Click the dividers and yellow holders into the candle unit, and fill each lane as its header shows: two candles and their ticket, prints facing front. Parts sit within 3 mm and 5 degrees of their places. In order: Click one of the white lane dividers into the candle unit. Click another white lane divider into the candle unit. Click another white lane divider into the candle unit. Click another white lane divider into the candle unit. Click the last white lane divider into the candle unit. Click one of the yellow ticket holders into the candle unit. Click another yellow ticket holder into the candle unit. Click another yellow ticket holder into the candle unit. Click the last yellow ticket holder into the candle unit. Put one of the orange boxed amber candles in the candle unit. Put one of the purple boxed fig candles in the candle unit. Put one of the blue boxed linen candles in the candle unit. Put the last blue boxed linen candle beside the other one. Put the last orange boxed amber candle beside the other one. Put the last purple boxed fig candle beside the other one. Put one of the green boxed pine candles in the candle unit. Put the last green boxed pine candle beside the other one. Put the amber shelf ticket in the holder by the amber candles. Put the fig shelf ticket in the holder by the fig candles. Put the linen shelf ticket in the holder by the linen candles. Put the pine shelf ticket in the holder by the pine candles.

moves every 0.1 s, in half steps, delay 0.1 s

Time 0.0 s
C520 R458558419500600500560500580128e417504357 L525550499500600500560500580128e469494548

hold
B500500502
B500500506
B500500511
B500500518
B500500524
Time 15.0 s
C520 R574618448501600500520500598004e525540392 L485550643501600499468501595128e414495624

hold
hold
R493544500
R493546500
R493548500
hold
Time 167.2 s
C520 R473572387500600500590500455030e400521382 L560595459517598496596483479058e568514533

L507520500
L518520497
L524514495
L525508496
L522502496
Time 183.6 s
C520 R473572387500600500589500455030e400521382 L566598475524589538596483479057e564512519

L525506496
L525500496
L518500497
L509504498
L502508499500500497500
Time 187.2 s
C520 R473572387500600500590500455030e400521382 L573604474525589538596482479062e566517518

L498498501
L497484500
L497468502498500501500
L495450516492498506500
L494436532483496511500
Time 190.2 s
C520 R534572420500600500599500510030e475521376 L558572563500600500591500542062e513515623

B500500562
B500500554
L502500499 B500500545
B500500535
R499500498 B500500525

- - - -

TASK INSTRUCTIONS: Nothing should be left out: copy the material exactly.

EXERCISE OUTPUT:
Click the dividers and yellow holders into the candle unit, and fill each lane as its header shows: two candles and their ticket, prints facing front. Parts sit within 3 mm and 5 degrees of their places. In order: Click one of the white lane dividers into the candle unit. Click another white lane divider into the candle unit. Click another white lane divider into the candle unit. Click another white lane divider into the candle unit. Click the last white lane divider into the candle unit. Click one of the yellow ticket holders into the candle unit. Click another yellow ticket holder into the candle unit. Click another yellow ticket holder into the candle unit. Click the last yellow ticket holder into the candle unit. Put one of the orange boxed amber candles in the candle unit. Put one of the purple boxed fig candles in the candle unit. Put one of the blue boxed linen candles in the candle unit. Put the last blue boxed linen candle beside the other one. Put the last orange boxed amber candle beside the other one. Put the last purple boxed fig candle beside the other one. Put one of the green boxed pine candles in the candle unit. Put the last green boxed pine candle beside the other one. Put the amber shelf ticket in the holder by the amber candles. Put the fig shelf ticket in the holder by the fig candles. Put the linen shelf ticket in the holder by the linen candles. Put the pine shelf ticket in the holder by the pine candles.

moves every 0.1 s, in half steps, delay 0.1 s

Time 0.0 s
C520 R458558419500600500560500580128e417504357 L525550499500600500560500580128e469494548

hold
B500500502
B500500506
B500500511
B500500518
B500500524
Time 15.0 s
C520 R574618448501600500520500598004e525540392 L485550643501600499468501595128e414495624

hold
hold
R493544500
R493546500
R493548500
hold
Time 167.2 s
C520 R473572387500600500590500455030e400521382 L560595459517598496596483479058e568514533

L507520500
L518520497
L524514495
L525508496
L522502496
Time 183.6 s
C520 R473572387500600500589500455030e400521382 L566598475524589538596483479057e564512519

L525506496
L525500496
L518500497
L509504498
L502508499500500497500
Time 187.2 s
C520 R473572387500600500590500455030e400521382 L573604474525589538596482479062e566517518

L498498501
L497484500
L497468502498500501500
L495450516492498506500
L494436532483496511500
Time 190.2 s
C520 R534572420500600500599500510030e475521376 L558572563500600500591500542062e513515623

B500500562
B500500554
L502500499 B500500545
B500500535
R499500498 B500500525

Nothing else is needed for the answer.